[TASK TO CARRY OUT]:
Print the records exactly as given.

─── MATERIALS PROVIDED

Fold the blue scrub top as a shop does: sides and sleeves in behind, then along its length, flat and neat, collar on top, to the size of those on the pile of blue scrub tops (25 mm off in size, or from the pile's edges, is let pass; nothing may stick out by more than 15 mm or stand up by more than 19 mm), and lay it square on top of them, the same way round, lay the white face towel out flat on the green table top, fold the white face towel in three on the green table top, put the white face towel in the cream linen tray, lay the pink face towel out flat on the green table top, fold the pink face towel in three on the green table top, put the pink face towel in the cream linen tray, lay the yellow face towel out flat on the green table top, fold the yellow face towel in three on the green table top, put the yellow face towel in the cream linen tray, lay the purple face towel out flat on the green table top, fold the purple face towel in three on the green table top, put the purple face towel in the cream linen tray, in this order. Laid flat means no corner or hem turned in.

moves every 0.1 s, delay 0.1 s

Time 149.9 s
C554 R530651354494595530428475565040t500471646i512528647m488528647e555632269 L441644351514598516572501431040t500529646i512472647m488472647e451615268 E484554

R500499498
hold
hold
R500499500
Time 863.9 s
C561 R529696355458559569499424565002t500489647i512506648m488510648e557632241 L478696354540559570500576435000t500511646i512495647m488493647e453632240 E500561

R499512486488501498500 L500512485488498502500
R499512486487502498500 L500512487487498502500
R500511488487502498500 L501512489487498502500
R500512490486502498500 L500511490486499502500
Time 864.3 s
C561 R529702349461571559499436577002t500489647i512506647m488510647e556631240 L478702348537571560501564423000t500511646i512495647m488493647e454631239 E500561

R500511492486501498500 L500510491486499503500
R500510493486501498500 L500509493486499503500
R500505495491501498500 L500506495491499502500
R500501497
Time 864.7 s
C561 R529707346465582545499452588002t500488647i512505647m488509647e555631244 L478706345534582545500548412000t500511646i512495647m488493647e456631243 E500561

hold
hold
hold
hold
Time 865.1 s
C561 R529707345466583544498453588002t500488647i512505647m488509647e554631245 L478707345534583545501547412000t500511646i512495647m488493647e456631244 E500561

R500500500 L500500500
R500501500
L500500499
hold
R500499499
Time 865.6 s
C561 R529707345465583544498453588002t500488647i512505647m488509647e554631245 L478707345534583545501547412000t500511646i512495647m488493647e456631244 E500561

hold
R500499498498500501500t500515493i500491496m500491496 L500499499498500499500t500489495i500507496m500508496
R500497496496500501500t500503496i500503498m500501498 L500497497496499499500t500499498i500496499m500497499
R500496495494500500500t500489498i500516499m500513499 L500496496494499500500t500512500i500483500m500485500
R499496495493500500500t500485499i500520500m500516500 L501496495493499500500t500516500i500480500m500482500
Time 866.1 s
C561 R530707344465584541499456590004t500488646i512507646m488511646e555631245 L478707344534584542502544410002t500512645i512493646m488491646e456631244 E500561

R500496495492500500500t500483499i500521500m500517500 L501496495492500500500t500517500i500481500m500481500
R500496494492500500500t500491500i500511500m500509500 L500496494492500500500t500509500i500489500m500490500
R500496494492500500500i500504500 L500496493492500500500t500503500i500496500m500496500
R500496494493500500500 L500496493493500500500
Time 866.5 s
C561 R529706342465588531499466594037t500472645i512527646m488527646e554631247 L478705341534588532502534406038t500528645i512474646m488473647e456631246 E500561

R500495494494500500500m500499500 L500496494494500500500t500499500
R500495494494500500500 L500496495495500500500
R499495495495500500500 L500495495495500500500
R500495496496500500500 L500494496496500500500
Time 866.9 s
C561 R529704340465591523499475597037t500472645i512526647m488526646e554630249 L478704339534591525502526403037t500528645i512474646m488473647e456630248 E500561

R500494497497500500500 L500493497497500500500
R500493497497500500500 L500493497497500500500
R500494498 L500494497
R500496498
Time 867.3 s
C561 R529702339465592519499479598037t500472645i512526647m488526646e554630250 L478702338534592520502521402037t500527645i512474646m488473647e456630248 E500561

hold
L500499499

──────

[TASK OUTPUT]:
Fold the blue scrub top as a shop does: sides and sleeves in behind, then along its length, flat and neat, collar on top, to the size of those on the pile of blue scrub tops (25 mm off in size, or from the pile's edges, is let pass; nothing may stick out by more than 15 mm or stand up by more than 19 mm), and lay it square on top of them, the same way round, lay the white face towel out flat on the green table top, fold the white face towel in three on the green table top, put the white face towel in the cream linen tray, lay the pink face towel out flat on the green table top, fold the pink face towel in three on the green table top, put the pink face towel in the cream linen tray, lay the yellow face towel out flat on the green table top, fold the yellow face towel in three on the green table top, put the yellow face towel in the cream linen tray, lay the purple face towel out flat on the green table top, fold the purple face towel in three on the green table top, put the purple face towel in the cream linen tray, in this order. Laid flat means no corner or hem turned in.

moves every 0.1 s, delay 0.1 s

Time 149.9 s
C554 R530651354494595530428475565040t500471646i512528647m488528647e555632269 L441644351514598516572501431040t500529646i512472647m488472647e451615268 E484554

R500499498
hold
hold
R500499500
Time 863.9 s
C561 R529696355458559569499424565002t500489647i512506648m488510648e557632241 L478696354540559570500576435000t500511646i512495647m488493647e453632240 E500561

R499512486488501498500 L500512485488498502500
R499512486487502498500 L500512487487498502500
R500511488487502498500 L501512489487498502500
R500512490486502498500 L500511490486499502500
Time 864.3 s
C561 R529702349461571559499436577002t500489647i512506647m488510647e556631240 L478702348537571560501564423000t500511646i512495647m488493647e454631239 E500561

R500511492486501498500 L500510491486499503500
R500510493486501498500 L500509493486499503500
R500505495491501498500 L500506495491499502500
R500501497
Time 864.7 s
C561 R529707346465582545499452588002t500488647i512505647m488509647e555631244 L478706345534582545500548412000t500511646i512495647m488493647e456631243 E500561

hold
hold
hold
hold
Time 865.1 s
C561 R529707345466583544498453588002t500488647i512505647m488509647e554631245 L478707345534583545501547412000t500511646i512495647m488493647e456631244 E500561

R500500500 L500500500
R500501500
L500500499
hold
R500499499
Time 865.6 s
C561 R529707345465583544498453588002t500488647i512505647m488509647e554631245 L478707345534583545501547412000t500511646i512495647m488493647e456631244 E500561

hold
R500499498498500501500t500515493i500491496m500491496 L500499499498500499500t500489495i500507496m500508496
R500497496496500501500t500503496i500503498m500501498 L500497497496499499500t500499498i500496499m500497499
R500496495494500500500t500489498i500516499m500513499 L500496496494499500500t500512500i500483500m500485500
R499496495493500500500t500485499i500520500m500516500 L501496495493499500500t500516500i500480500m500482500
Time 866.1 s
C561 R530707344465584541499456590004t500488646i512507646m488511646e555631245 L478707344534584542502544410002t500512645i512493646m488491646e456631244 E500561

R500496495492500500500t500483499i500521500m500517500 L501496495492500500500t500517500i500481500m500481500
R500496494492500500500t500491500i500511500m500509500 L500496494492500500500t500509500i500489500m500490500
R500496494492500500500i500504500 L500496493492500500500t500503500i500496500m500496500
R500496494493500500500 L500496493493500500500
Time 866.5 s
C561 R529706342465588531499466594037t500472645i512527646m488527646e554631247 L478705341534588532502534406038t500528645i512474646m488473647e456631246 E500561

R500495494494500500500m500499500 L500496494494500500500t500499500
R500495494494500500500 L500496495495500500500
R499495495495500500500 L500495495495500500500
R500495496496500500500 L500494496496500500500
Time 866.9 s
C561 R529704340465591523499475597037t500472645i512526647m488526646e554630249 L478704339534591525502526403037t500528645i512474646m488473647e456630248 E500561

R500494497497500500500 L500493497497500500500
R500493497497500500500 L500493497497500500500
R500494498 L500494497
R500496498
Time 867.3 s
C561 R529702339465592519499479598037t500472645i512526647m488526646e554630250 L478702338534592520502521402037t500527645i512474646m488473647e456630248 E500561

hold
L500499499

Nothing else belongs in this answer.